为了实现HSDI柴油机清洁燃烧,使缸内NOx源排放量达到欧V标准,同时尽可能地降低碳烟的排放量,本文通过仿真与试验相结合的方法,探索了HSDI柴油机通过增压后缸内引入大量冷却EGR实现稀释低温清洁燃烧相关技术路线和优化方法,包括增压技术和EGR控制技术。重点分析了EGR率和喷油规律等参数对缸内喷雾燃烧过程的机理和品质特性。论文研究的主要内容及创新性有以下几方面:
1)分析HSDI柴油机原机(采用单级VGT增压方式)的源排放特性,然后利用整车动力学仿真平台(GT-drive)将原机搭载于某轿车上进行NEDC和FTP75道路循环仿真分析,了解该发动机在这两个典型道路循环行驶工况下的工作区域以及对应工作区域的排放特性。分析结果得知HSDI柴油机应重点改善中低转速中低负荷的排放特性,同时为后期研究稀释低温清洁燃烧发动机工况点的选取提供重要依据。
2)通过反求方法建立了EGR率对增压压力的变化关系式和HSDI柴油机性能仿真模型,得到了多工况点最优VGT开度以及相应的EGR率。研究结果表明,对单级增压而言,增压压力随EGR率增加而增大,当EGR率增加到50%时,增压压力应达0.4MPa以上;对于两级增压而言,两级增压器分担的增压比相等,将造成大部分工作点处于压气机的低效区,不利于提高发动机的燃油经济性;增压压力压比分配应一级大一级小,有利于提高增压系统的效率和整机的燃油经济性。
3)针对内燃机各缸新鲜空气进入量和EGR量不均匀性带来的各种问题,建立了发动机稳态和瞬态进气过程1D&3D耦合仿真平台。
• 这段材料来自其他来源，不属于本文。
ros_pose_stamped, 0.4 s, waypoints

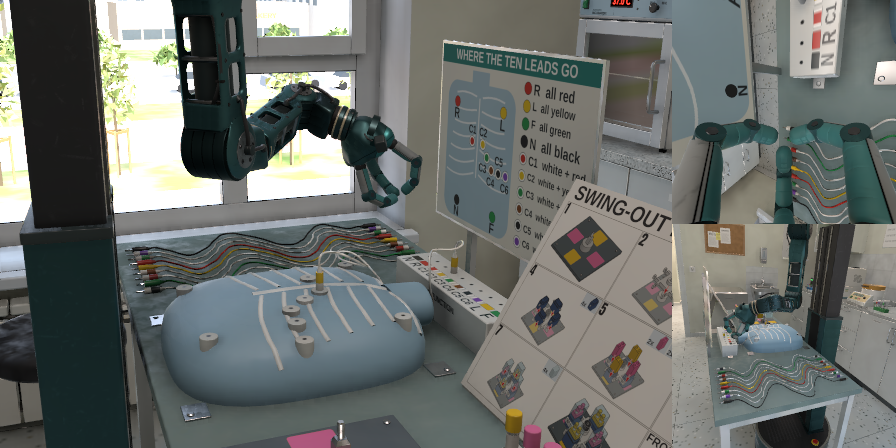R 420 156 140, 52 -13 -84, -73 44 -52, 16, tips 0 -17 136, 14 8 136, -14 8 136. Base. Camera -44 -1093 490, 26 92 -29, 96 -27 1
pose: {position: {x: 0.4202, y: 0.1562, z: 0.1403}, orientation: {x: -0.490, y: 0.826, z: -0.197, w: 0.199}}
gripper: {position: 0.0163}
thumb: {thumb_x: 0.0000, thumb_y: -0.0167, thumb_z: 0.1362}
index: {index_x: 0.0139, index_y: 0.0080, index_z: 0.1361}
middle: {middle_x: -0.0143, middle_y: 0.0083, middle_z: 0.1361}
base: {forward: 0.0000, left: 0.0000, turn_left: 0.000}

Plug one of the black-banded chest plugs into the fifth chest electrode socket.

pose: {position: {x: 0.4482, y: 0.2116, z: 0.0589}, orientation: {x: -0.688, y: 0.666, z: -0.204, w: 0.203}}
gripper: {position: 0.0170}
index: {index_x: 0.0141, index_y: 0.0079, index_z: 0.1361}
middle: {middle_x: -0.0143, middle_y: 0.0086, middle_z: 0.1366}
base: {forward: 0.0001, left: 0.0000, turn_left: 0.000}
利用该平台,研究分析了发动机稳定工况和多种变工况下新鲜空气和EGR的各缸均匀性,包括变工况过程中不同气缸同类气道的进气流量均匀性,以及各缸进气量大小的变化规律。此外,还研究了变工况过程中喷油量变化结束后,进气总量、新鲜空气、EGR、空燃比和BMEP的变化规律,以及趋于稳定的响应时间和响应特性。提出了一种EGR和新鲜空气各缸平衡快速响应的控制方法,该方法获得一项国家发明专利。通过建立该分析手段可以更好地分析和优化各缸的进气均匀性和响应特性,为了解发动机瞬态行为提供了重要的监测和分析手段,也为保证每一缸每一循环实现高效清洁燃烧提供重要的技术保障。
4)建立了稀释低温清洁燃烧仿真研究Kiva-3V平台,包括复杂几何结构拓扑方法,六面体结构网格生成技术。基于Kiva-3V仿真优化平台研究了常规燃烧方式(EGR率为0时)燃油喷射系统对喷雾和燃烧过程的影响,确定了喷嘴的最优几何参数。研究结果表明,过多的喷孔数不利于喷雾和燃烧的改善;油束夹角较小,NOx和碳烟排放升高;喷嘴凸出高度应与燃烧室深度及喷射夹角匹配合理。为了便于数据的快速处理和分析,评价分析发动机各项性能参数,课题开展过程中开发了一套“发动机性能评价数据库及数据自动化处理软件”,并获得了软件著作权。
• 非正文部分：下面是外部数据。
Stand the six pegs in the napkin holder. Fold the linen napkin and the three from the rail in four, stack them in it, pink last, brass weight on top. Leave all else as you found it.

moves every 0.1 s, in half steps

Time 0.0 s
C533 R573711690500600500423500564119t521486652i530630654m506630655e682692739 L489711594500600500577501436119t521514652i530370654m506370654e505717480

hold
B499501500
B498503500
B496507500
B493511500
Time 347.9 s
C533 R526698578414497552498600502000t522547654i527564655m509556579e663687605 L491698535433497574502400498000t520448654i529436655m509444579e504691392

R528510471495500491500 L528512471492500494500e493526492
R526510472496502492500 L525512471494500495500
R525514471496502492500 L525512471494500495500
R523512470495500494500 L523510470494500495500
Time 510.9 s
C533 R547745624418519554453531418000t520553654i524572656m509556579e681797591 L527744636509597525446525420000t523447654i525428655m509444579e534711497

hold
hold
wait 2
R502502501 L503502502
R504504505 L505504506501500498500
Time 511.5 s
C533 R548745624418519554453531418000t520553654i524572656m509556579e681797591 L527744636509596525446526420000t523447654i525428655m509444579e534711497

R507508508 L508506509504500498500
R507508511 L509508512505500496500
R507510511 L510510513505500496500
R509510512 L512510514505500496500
5)针对HSDI柴油机中等转速中等负荷工况点(RPM=2500r/min BMEP=0.9MPa),利用仿真分析手段和实验验证相结合的方法研究了喷油规律、EGR率、过量空气系数、喷油定时、进气温度和涡流比等参数对高EGR率下喷雾燃烧过程的影响,并揭示NOx、碳烟和CO生成的环境和机理,分析各参数的变化对滞燃期、放热率峰值和排放污染物的变化趋势。通过多参数的耦合优化,得到改善燃烧过程,降低有害排放的参数技术路线,为后期标定该发动机实现欧V排放标准起到指导作用。
最后,通过实验验证了Kiva-3V仿真平台的可靠性,认为该仿真平台能很好的预测缸内喷雾燃烧过程以及排放污染物的生成量。该仿真研究平台不仅可作为发动机燃烧系统的有利开发工具,还可为制定EGR率和增压压力控制策略提供重要的分析手段,获得更多重要信息,为开发清洁低温燃烧系统提出优化方法和提出技术路线。
Modern high speed direct injection (HSDI) diesel engine for passenger car is one of the most effective technologies for energy saving and emission reduction. HSDI diesel engine combines the remarkable performances of both traditional diesel engine and gasoline engine, such as low fuel consumption, high torque at low speed, low noise and high power per liter, etc. As the issues of energy-saving and emission reducing have been becoming more prominent today, in China, most auto companies aim to develop HSDI diesel engine to cope with these problems. However, combustion path of traditional diesel engine passes through the regions which are easy to generate soot and NOx in T-φ plot, and it causes higher sources emission of soot and NOx in cylinder and can't meet the requirements of Euro IV and Euro V emission standard unless adopt complex post-processing system. Therefore, seeking for feasible clean efficient combustion system, lightening post-processing system's burden and reducing post-processing system cost become the most urgent tasks for diesel automobile industry development in the world.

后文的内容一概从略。